ATAM — Architecture Tradeoff Analysis Method (SEI) — the canonical SEI framework for structured architectural reviews, with explicit role separation between facilitator (process) and evaluators (technical). The role-vs-process distinction is the operational basis for the audience separation this principle requires.


2. Checklists are living documents — versioned, periodically reviewed, retired when they outlive their usefulness

A governance checklist captures a moment's understanding of how a process should run. The process evolves, the organisation grows, the regulatory environment shifts, the technology stack changes — and the checklist is not automatically updated to match. A checklist that hasn't been reviewed in two years is not a checklist; it's archaeology. Items that no longer apply persist (and produce noise as people answer N/A repeatedly), items that should have been added are missing (and the gaps are filled by individual judgment instead of institutional memory), and the checklist's signal-to-noise ratio decays. The discipline is to treat checklists as living documents: under version control with diffs, with documented owners, on a documented review cadence, with a retirement path for items that no longer earn their place.

Architectural implications

  • Each governance checklist has a documented owner (a named role, not just "the architecture team") and a documented review cadence (quarterly, semi-annually, on event triggers).
  • Checklist changes go through a lightweight change process — proposed change, brief justification, owner approval — with a queryable history.
  • Items are dated when added, with periodic review of whether each item still serves its purpose; items that consistently produce N/A or "not applicable" answers are flagged for retirement.
  • The checklist's metadata travels with it: version, last reviewed date, owner, applicable scope — visible at the top, not buried in metadata files nobody reads.

Quick test

Pick a governance checklist in your organisation.
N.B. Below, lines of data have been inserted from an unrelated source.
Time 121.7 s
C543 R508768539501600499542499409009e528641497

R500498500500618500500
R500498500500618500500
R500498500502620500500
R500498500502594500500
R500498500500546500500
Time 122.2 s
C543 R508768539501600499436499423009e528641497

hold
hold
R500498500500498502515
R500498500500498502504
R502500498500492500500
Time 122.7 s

When was it last reviewed, who is its named owner, and what was the most recent change? If the answers are "we don't track that" or "it's been a while," the checklist is calcifying — and the next governance failure will reveal which items should have been added or removed years ago.

Reference

Architecture Decision Records — Michael Nygard — the seminal practical reference for treating governance artefacts (decisions, the templates and checklists around them) as living documents with status fields, supersession chains, and temporal lifecycle. The same discipline applied to ADRs applies to the checklists that surround them.
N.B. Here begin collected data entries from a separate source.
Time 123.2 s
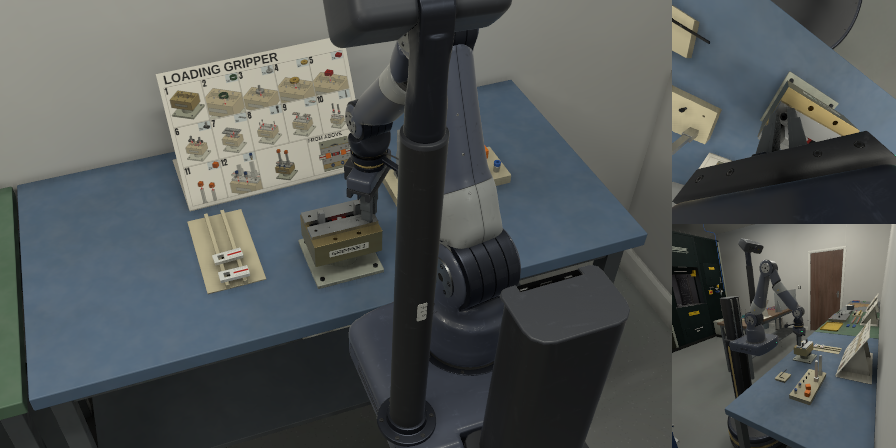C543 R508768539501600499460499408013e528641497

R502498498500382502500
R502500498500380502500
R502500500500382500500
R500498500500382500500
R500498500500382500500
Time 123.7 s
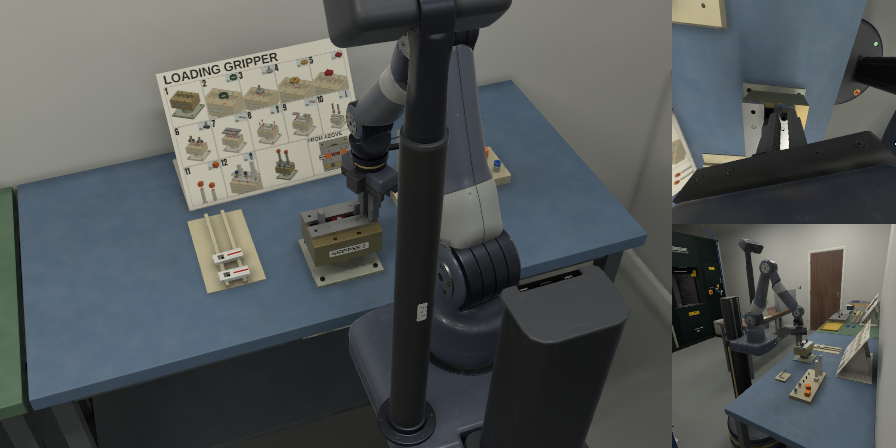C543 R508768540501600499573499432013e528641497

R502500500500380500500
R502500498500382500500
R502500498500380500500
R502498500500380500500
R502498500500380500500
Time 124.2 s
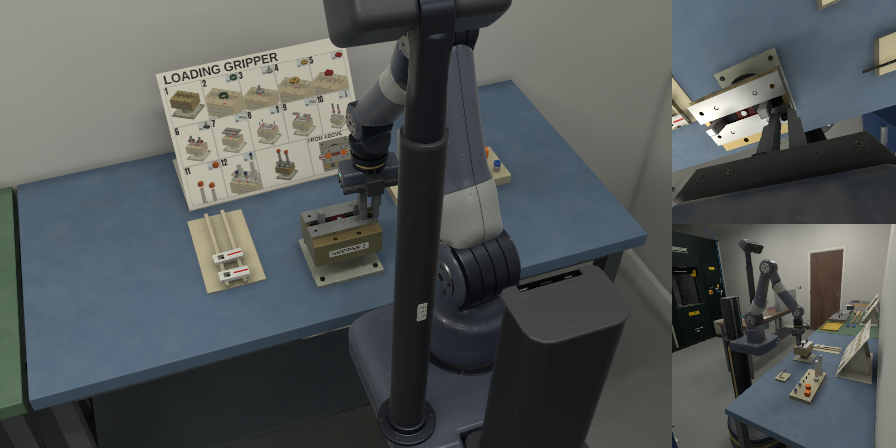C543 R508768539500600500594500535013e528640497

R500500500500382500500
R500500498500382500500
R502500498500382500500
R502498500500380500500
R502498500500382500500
3. Granularity is the central craft — too generic produces ritual, too specific produces irrelevance

A governance checklist's value lives at a particular granularity. Too coarse — "review the architecture" — is no checklist at all; it just delegates the work to the reviewer's judgment with the appearance of process. Too fine — "verify that field 17 of the proposal template matches paragraph 3 of policy 4.2.1" — produces a checklist that applies to one specific scenario and nothing else, and triggers exception requests for everything outside that scenario. The right level lives in between: items that are specific enough to be testable ("does the proposal cite at least one alternative considered and the reason it was rejected?") but general enough to apply across the cases the checklist covers. Calibration takes iteration; the first version of a checklist is rarely at the right granularity, and the discipline is to refine it as items prove too coarse (consistently produce yes-answers without doing useful filtering) or too fine (consistently produce exception requests).
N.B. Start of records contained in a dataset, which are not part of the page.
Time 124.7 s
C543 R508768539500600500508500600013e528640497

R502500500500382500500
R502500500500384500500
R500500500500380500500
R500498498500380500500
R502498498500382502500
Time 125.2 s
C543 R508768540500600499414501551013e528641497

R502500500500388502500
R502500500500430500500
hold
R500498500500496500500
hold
Architectural implications

  • Checklist items are testable: a competent reviewer applying the item to the same artefact reaches the same yes/no — different judgments suggest the item is too coarse.
  • Items that consistently produce "yes" without distinguishing good and bad cases are candidates for removal — they're filling the page without doing work.
  • Items that consistently produce "this doesn't apply" or trigger exceptions are candidates for narrowing or splitting — the checklist is being applied across cases it wasn't designed for.
  • The aggregate length of the checklist is itself a signal: a 50-item governance checklist is unlikely to be applied carefully each time; concision is a feature, not a constraint.

Quick test

Pick the governance checklist most frequently applied in your organisation. What proportion of items consistently produce "yes" without distinguishing cases? What proportion produce "not applicable"? If both proportions are high, the checklist's granularity is mismatched — the items that always pass aren't filtering, and the items that don't apply are noise.

Reference

Atul Gawande, The Checklist Manifesto — the canonical practitioner-level treatment of checklist design across high-stakes domains; the granularity principles transfer directly to architectural governance. The book's distinction between "do-confirm" checklists (verify after action) and "read-do" checklists (read each item, then act) is itself an architectural choice that governance teams should make deliberately.


4. Checklists encode institutional memory — capturing lessons that shouldn't be re-learned

The most expensive way for an institution to learn is to repeat its own mistakes; a governance checklist is one of the cheapest places to capture the lessons of past mistakes so they don't repeat. Item: "verify the proposal addresses cross-region failover" — added after the incident in 2022 where a service was approved without a regional failure plan and went down during a regional outage. Item: "verify the proposal documents data sovereignty assumptions" — added after the regulatory finding that revealed undocumented cross-border data flows. Item: "verify the rollback plan has been tested in staging" — added after the production deployment that couldn't be rolled back because the rollback path had never been exercised. Each item earns its place by representing a category of failure the institution wants to prevent at scale; the checklist becomes the place where institutional memory operates without depending on which individuals remember.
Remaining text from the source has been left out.